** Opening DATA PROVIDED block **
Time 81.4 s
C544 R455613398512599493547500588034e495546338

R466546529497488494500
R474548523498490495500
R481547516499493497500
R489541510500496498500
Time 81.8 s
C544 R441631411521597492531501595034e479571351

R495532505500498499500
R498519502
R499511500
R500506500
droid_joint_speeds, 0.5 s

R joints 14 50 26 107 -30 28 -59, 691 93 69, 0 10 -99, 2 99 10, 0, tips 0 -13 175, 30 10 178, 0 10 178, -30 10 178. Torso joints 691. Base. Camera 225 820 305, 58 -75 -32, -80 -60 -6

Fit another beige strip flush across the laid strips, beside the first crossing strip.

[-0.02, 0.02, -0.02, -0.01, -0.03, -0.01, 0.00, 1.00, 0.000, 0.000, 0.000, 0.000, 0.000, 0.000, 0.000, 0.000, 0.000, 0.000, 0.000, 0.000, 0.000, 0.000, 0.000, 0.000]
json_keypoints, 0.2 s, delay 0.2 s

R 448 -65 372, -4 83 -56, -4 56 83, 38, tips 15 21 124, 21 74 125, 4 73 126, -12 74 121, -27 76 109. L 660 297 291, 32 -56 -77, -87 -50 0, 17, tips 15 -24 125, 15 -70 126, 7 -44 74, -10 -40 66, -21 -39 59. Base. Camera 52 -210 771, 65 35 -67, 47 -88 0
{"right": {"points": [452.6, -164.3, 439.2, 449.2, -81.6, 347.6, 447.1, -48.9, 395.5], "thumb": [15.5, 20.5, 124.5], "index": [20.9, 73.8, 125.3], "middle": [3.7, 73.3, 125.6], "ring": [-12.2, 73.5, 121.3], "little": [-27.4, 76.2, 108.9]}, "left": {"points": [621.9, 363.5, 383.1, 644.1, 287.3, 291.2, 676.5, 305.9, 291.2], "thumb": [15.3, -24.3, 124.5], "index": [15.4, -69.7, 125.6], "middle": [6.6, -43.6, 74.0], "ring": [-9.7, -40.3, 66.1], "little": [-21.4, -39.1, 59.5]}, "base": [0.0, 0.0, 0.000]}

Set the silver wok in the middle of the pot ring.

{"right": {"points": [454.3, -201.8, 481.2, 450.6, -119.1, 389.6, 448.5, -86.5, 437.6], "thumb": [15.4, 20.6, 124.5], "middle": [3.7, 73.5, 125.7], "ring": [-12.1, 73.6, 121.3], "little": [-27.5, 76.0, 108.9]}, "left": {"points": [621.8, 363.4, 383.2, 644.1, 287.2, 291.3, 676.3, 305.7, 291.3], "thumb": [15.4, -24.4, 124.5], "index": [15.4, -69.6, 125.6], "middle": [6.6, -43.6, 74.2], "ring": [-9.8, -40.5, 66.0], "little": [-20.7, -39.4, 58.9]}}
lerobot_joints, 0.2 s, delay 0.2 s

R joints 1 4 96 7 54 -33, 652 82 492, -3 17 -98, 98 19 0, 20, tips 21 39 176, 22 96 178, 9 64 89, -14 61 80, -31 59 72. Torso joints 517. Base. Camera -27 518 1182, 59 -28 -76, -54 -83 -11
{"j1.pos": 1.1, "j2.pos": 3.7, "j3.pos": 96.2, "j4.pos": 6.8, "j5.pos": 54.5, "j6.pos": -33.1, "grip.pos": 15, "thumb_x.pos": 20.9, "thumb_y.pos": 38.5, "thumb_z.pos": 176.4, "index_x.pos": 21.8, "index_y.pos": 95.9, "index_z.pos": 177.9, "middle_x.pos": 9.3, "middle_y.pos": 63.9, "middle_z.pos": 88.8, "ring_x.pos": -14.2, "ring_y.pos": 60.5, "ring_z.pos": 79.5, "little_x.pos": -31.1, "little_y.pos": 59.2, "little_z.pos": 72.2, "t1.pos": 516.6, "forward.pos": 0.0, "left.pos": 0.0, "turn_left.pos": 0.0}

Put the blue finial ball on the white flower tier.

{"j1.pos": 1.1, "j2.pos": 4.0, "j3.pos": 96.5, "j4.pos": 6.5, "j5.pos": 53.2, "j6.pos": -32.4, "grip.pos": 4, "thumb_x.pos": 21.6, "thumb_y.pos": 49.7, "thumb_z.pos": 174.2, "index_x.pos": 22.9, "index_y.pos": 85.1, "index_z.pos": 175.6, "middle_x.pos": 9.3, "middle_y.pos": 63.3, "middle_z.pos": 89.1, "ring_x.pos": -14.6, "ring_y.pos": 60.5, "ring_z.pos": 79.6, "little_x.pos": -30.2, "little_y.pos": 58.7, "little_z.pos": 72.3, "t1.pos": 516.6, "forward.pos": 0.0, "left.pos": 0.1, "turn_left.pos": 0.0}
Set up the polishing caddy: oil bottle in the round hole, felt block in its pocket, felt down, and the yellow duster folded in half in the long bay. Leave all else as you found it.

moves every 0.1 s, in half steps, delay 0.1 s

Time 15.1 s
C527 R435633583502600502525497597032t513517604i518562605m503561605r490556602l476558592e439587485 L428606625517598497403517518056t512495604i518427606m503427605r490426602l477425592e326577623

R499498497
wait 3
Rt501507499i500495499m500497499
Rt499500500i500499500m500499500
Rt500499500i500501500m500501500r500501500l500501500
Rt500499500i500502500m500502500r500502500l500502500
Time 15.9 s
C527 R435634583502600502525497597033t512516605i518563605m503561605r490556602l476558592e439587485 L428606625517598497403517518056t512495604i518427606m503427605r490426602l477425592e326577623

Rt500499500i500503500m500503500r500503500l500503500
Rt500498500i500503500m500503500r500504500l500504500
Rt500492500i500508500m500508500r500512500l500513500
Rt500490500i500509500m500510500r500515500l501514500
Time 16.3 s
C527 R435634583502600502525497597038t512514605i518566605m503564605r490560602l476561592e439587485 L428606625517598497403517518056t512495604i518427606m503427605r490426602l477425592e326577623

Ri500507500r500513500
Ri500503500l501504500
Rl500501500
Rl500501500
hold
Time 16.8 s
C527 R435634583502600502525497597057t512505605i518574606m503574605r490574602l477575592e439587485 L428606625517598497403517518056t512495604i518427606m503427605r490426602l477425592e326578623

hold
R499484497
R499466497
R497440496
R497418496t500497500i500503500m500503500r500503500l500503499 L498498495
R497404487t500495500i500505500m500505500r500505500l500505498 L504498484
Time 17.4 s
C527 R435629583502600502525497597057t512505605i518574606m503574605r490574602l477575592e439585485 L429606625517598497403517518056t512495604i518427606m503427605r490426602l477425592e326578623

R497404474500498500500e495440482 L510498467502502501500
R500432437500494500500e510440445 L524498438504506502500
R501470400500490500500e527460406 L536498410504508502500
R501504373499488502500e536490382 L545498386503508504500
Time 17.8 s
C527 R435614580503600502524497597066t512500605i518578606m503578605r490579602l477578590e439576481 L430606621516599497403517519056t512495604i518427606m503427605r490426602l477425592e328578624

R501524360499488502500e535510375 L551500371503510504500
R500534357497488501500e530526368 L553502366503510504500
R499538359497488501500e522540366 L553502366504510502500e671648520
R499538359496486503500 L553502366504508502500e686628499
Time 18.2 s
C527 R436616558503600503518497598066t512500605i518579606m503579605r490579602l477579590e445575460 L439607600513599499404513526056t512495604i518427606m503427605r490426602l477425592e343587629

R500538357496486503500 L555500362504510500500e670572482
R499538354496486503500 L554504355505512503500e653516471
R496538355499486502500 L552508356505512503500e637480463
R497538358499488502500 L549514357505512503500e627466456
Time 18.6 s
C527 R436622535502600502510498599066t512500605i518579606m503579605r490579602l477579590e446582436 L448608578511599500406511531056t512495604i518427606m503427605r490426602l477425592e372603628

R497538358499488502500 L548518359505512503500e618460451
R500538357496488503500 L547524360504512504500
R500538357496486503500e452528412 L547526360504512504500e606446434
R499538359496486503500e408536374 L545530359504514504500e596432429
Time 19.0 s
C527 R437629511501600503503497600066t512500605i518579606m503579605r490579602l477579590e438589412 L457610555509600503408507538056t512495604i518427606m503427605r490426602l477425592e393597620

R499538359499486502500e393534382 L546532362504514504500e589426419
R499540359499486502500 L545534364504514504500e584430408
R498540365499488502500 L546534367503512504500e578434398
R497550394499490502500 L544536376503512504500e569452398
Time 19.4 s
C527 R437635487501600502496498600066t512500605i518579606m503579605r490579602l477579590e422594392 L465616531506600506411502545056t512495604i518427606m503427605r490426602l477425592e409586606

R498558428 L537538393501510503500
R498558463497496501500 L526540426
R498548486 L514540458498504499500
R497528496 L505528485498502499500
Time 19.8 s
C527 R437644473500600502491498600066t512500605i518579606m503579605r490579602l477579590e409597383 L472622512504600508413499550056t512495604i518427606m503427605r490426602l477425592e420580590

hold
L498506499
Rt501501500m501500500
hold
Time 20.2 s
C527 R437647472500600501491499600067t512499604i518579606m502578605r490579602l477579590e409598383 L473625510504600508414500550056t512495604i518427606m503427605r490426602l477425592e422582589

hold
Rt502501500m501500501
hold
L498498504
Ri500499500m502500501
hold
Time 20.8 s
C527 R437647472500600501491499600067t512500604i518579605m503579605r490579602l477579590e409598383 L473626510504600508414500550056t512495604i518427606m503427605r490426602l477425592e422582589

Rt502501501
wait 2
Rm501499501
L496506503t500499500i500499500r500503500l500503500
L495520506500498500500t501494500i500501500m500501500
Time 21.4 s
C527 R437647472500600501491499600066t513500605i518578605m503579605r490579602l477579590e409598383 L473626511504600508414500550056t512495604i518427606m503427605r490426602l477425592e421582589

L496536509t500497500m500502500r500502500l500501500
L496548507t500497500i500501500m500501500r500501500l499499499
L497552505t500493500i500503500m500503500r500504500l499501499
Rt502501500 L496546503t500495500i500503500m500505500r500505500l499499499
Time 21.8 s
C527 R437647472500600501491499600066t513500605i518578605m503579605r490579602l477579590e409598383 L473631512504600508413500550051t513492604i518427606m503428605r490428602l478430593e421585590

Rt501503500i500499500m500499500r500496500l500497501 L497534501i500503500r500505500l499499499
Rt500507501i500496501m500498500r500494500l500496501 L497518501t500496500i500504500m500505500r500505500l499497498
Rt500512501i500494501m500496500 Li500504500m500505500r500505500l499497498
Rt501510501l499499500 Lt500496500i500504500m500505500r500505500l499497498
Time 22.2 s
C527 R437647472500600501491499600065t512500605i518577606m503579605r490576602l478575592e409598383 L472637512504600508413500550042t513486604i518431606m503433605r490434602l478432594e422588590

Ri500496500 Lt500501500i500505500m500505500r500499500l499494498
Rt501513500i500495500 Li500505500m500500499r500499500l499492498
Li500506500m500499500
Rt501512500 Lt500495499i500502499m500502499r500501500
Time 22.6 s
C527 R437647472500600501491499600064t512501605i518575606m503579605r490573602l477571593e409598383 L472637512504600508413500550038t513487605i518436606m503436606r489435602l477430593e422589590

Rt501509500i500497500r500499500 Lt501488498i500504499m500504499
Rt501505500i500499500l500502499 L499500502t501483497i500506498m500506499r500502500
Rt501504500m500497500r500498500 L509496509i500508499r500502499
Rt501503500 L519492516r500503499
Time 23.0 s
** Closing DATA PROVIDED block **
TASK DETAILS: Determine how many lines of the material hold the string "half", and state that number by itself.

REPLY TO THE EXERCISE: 2